Comment 17 Dave Neary 2004-02-20 09:35:34 UTC
Out of interest, what input checking is needed on arrays? While we're
at it, we may as well try and close out this bug.

To be clear though - the original bug report is fixed, twice, so I'd
have no objections to this bug being resolved as FIXED.

Dave.
Comment 18 Manish Singh 2004-02-20 10:32:38 UTC
Array input is handled like this:

    class ArrayEntry(StringEntry):
        def get_value(self):
            return eval(self.get_text(), {}, {})

And in edit_mapping:

        PF_INT8ARRAY   : ArrayEntry,
        PF_INT16ARRAY  : ArrayEntry,
        PF_INT32ARRAY  : ArrayEntry,
        PF_FLOATARRAY  : ArrayEntry,
        PF_STRINGARRAY : ArrayEntry,

There are several problems, since it's just a bare eval:

a) No checking is done to make sure a valid sequence is produced by
the arbitrary code eval. Hell, even SyntaxError could be thrown.
b) Even if a valid sequence is given, no checking is done to verify
all members of the sequence are of the correct type.

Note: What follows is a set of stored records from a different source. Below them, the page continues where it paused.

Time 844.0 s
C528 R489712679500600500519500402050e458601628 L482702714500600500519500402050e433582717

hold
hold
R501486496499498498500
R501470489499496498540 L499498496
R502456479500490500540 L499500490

Really, it shouldn't be a bare eval at all. There should be some
policy that says what format an array should be entered in that's
consistent throughout the app and all bindings. I haven't really
thought about what's really good for that, hence suggesting punting to
post-2.0.

Neither script-fu nor perl allow arrays explictly, so there is no
precedent. I doubt any python script uses it, so removing support for
it now means we don't have to worry about backwards compat issues when
trying to fix it the right way.
Comment 19 Dave Neary 2004-02-20 11:20:05 UTC
Hi,

> Neither script-fu nor perl allow arrays explictly, so there is no
> precedent. I doubt any python script uses it, so removing support for
> it now means we don't have to worry about backwards compat issues when
> trying to fix it the right way.

Given that this is the case, I agree we should drop arrays for 2.0,
and perhaps create an enhancement to add them back in later?

Will you do it, or shall I? The patch is pretty trivial, I think.

Cheers,
Dave.
Comment 20 Dave Neary 2004-03-02 13:31:48 UTC
I had a go at this, and I think I deleted too much. Basically I
removed PF_*_ARRAY from gimpfu.py, and also from the PDB wrapper. That
gave me lots of complaints about unused enum values (which is normal),
but no obvious errors.

Is this the right thing to do, or should I just stop in gimpfu.py?

Dave.
Comment 21 Manish Singh 2004-03-02 18:28:00 UTC
2004-03-02  Manish Singh  <yosh@gimp.org>
 
        * plug-ins/pygimp/gimpfu.py: Disable PF_*ARRAY for now. Addresses
        #122049.
Comment 22 Manish Singh 2004-03-02 18:28:57 UTC
This is purely interface related. There's no issue with array inside
code, so the pdb stuff shouldn't be touched, since it's fine.